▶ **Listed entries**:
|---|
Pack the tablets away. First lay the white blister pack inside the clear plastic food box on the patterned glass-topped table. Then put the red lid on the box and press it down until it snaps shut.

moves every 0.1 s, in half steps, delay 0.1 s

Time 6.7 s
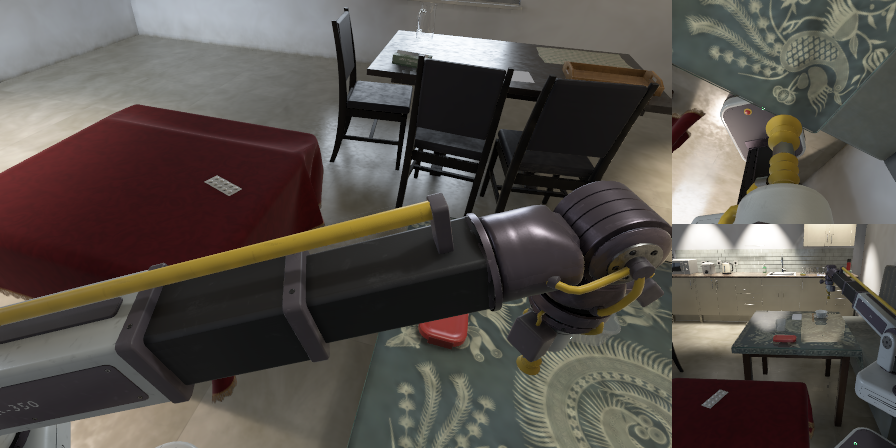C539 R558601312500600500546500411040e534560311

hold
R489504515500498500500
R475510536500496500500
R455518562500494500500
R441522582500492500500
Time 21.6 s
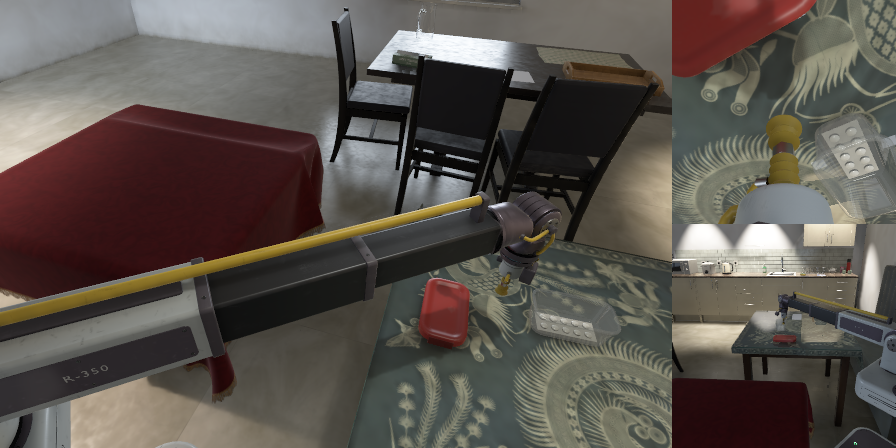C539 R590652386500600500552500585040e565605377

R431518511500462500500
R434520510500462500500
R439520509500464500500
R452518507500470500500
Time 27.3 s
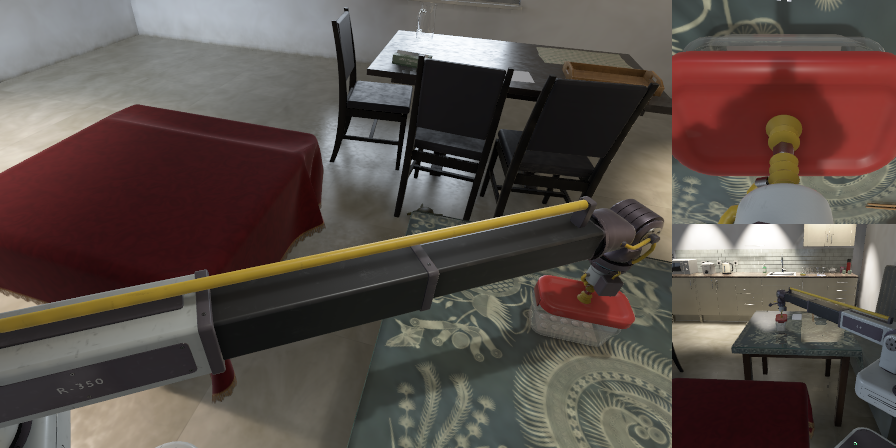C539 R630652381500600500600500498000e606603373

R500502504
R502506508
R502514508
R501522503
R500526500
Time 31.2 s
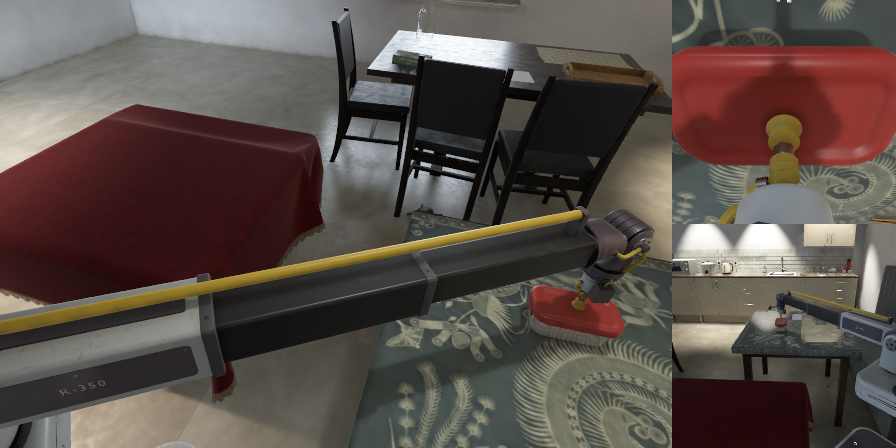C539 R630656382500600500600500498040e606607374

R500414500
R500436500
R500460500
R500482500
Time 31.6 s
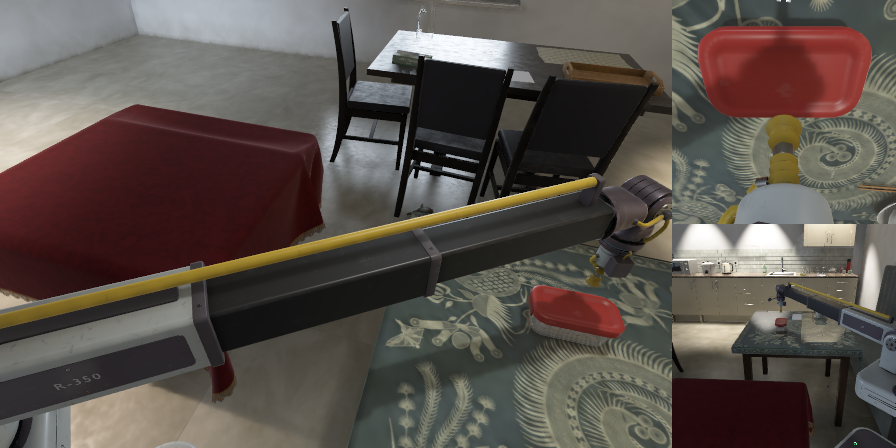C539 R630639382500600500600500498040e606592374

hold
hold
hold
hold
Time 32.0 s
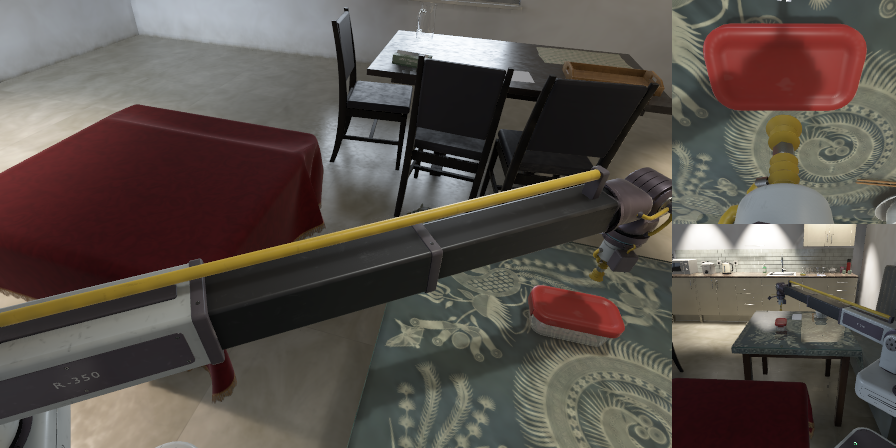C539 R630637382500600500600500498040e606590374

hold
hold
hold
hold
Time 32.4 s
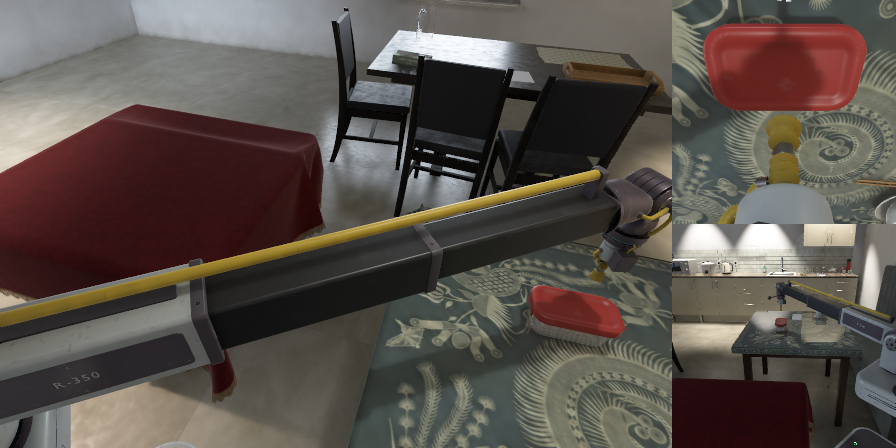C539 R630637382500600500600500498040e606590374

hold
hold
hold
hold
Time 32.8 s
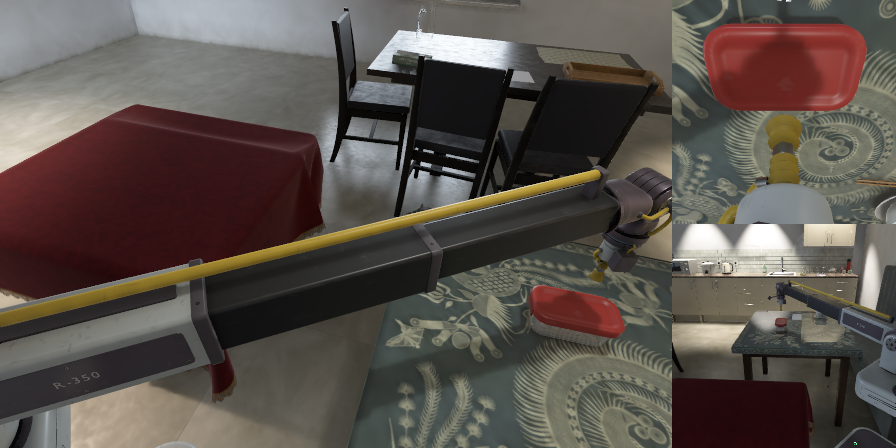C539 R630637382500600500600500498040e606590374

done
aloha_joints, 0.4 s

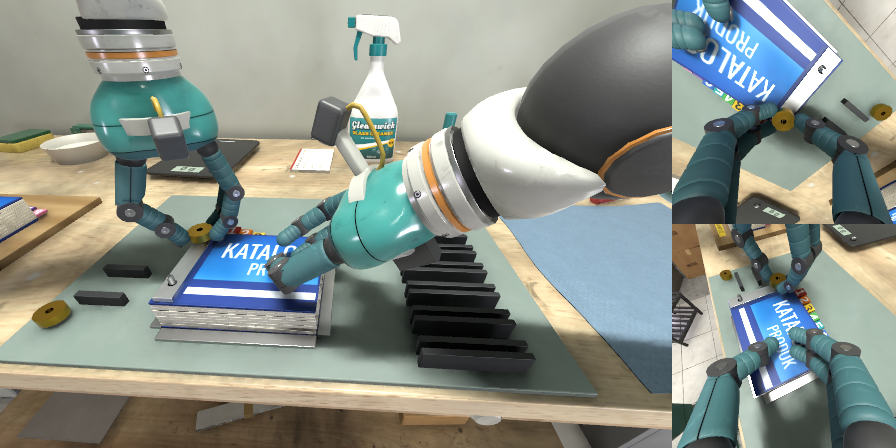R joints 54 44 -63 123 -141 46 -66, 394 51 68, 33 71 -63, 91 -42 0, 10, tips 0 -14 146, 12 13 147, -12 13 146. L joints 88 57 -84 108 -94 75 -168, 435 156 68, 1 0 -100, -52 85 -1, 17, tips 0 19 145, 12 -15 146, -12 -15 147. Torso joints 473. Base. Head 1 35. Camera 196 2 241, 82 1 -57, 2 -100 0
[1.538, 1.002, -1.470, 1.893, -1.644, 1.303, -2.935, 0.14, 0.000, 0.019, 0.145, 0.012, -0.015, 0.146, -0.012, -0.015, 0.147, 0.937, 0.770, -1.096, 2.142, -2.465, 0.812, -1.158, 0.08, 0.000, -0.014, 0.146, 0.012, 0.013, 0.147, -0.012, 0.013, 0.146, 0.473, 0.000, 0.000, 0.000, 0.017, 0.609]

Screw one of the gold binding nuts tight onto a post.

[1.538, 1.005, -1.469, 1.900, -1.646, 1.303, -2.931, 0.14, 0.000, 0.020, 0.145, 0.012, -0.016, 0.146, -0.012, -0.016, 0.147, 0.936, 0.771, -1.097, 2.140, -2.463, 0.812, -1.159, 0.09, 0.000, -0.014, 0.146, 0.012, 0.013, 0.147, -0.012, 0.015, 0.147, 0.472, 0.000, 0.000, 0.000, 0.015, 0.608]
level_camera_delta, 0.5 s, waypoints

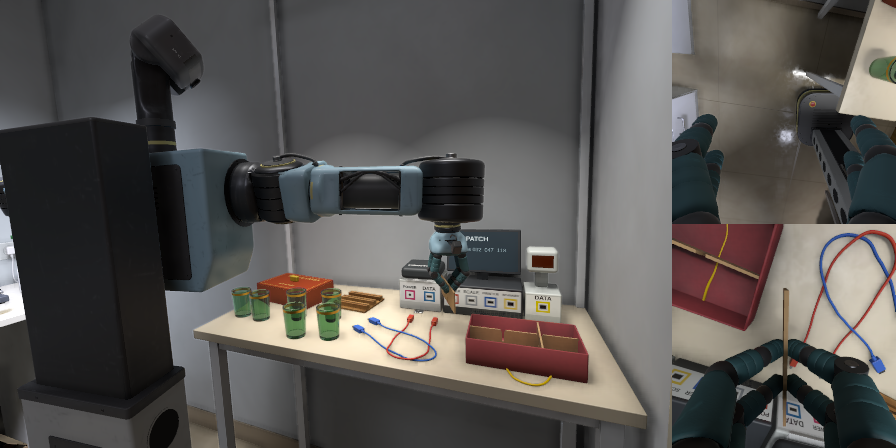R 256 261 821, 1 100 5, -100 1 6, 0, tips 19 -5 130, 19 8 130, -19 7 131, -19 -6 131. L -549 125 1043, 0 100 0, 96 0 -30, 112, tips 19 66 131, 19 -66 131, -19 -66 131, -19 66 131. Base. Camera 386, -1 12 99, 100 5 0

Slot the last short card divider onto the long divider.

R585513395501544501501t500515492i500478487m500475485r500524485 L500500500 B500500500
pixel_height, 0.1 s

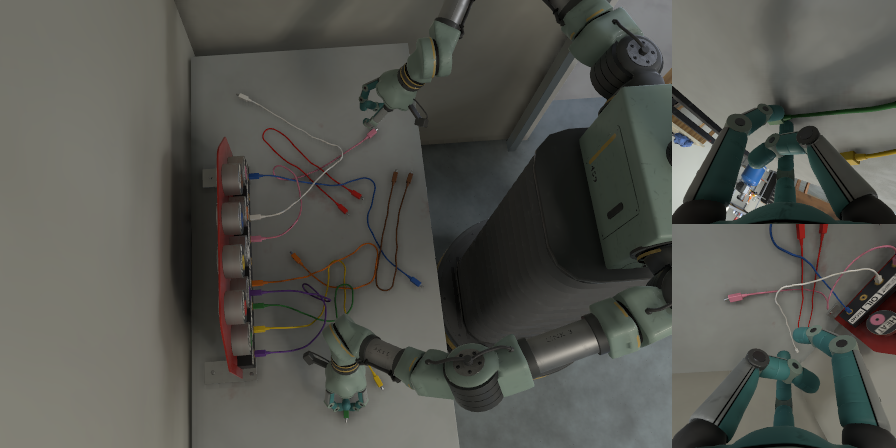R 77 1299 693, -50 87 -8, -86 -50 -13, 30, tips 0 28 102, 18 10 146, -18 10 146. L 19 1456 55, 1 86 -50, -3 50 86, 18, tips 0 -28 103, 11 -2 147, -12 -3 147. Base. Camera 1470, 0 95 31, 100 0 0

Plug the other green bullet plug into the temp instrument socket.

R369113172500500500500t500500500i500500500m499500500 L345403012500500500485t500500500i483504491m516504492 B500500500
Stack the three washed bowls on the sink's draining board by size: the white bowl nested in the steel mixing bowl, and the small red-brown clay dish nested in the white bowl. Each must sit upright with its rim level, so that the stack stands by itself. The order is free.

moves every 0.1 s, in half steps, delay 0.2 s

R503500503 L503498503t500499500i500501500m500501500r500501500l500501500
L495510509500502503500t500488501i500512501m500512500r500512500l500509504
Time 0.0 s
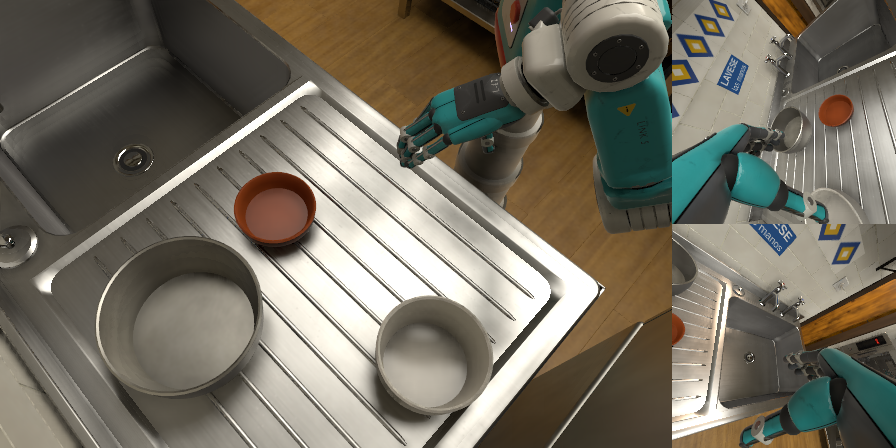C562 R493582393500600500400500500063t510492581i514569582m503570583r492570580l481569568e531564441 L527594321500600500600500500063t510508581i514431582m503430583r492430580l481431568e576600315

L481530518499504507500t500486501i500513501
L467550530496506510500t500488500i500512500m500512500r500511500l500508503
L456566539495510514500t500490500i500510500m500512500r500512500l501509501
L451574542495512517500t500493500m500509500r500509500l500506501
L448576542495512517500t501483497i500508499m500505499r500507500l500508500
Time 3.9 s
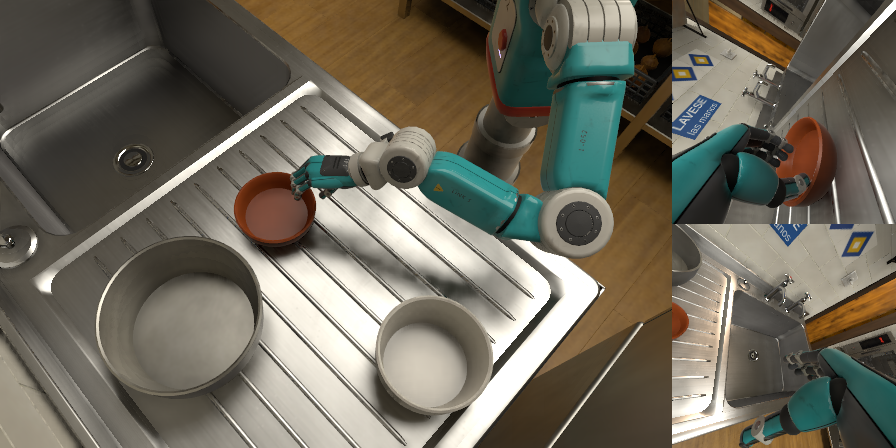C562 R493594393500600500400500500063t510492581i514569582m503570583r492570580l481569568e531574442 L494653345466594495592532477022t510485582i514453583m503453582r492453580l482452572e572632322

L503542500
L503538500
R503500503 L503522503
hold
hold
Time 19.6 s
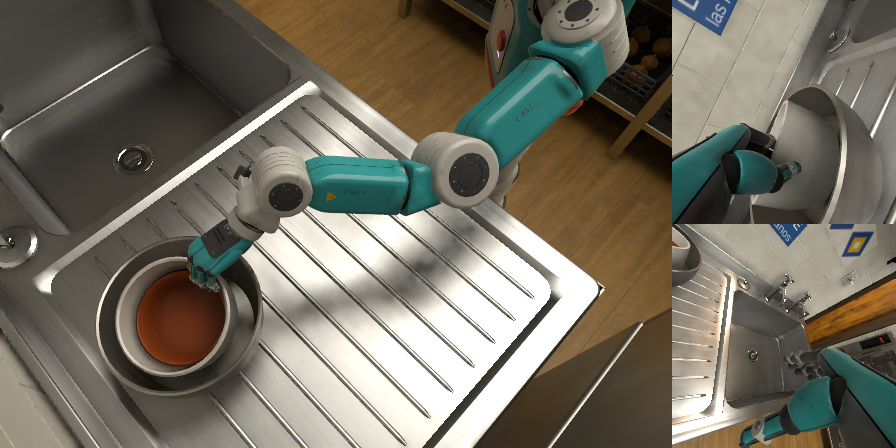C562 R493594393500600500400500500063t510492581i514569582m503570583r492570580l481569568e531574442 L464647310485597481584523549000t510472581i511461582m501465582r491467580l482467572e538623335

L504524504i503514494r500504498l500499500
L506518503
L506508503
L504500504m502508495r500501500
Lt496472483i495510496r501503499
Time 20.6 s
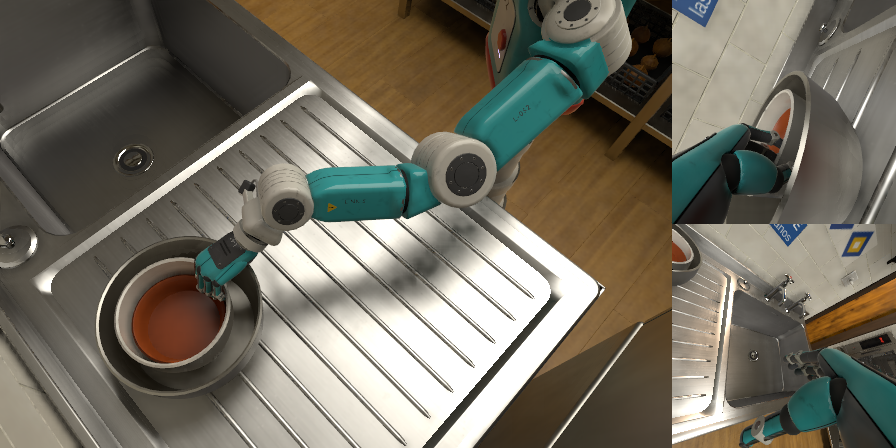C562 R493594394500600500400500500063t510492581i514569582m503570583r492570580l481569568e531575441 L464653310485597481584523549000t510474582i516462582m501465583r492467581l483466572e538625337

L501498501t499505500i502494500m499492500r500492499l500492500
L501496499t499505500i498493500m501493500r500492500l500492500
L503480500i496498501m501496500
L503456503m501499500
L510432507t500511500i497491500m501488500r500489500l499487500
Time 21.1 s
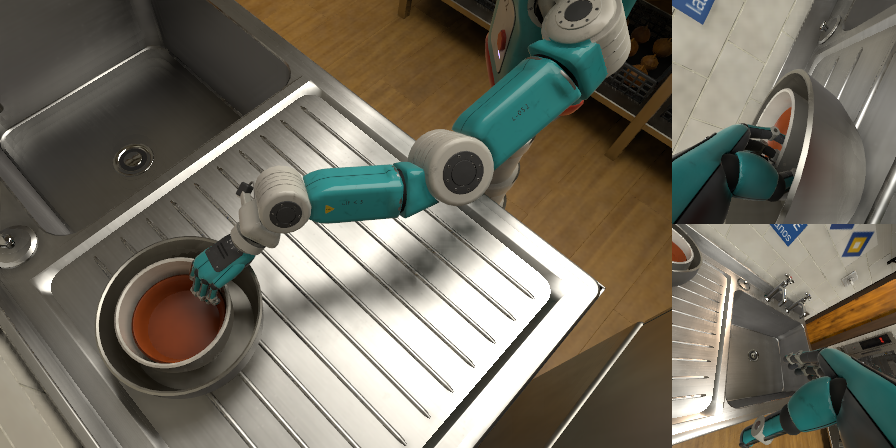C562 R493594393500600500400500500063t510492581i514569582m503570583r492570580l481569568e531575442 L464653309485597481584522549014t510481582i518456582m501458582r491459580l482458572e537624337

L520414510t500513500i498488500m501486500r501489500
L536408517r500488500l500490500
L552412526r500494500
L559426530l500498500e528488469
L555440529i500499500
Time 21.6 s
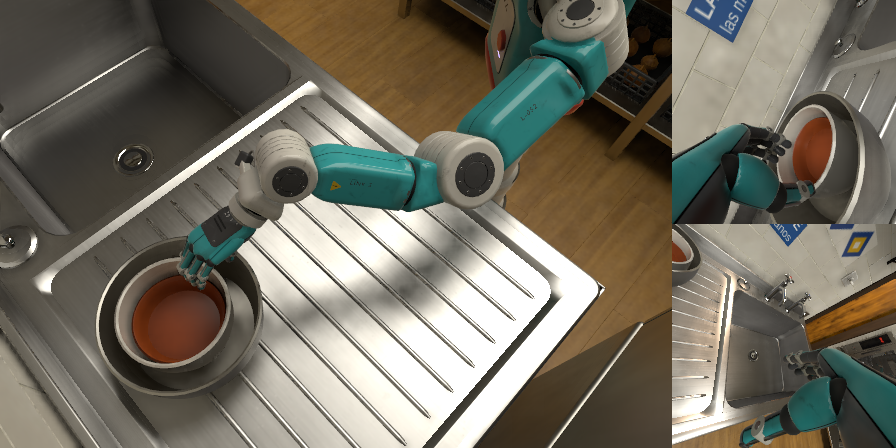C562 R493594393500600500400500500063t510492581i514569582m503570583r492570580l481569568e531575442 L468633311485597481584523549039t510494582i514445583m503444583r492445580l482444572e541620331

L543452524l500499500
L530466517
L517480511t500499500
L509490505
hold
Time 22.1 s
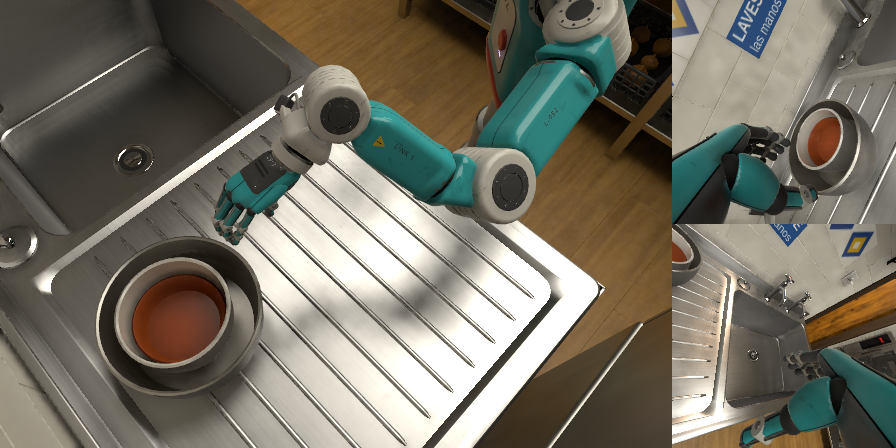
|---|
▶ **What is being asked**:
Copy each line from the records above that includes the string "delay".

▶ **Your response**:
moves every 0.1 s, in half steps, delay 0.1 s
moves every 0.1 s, in half steps, delay 0.2 s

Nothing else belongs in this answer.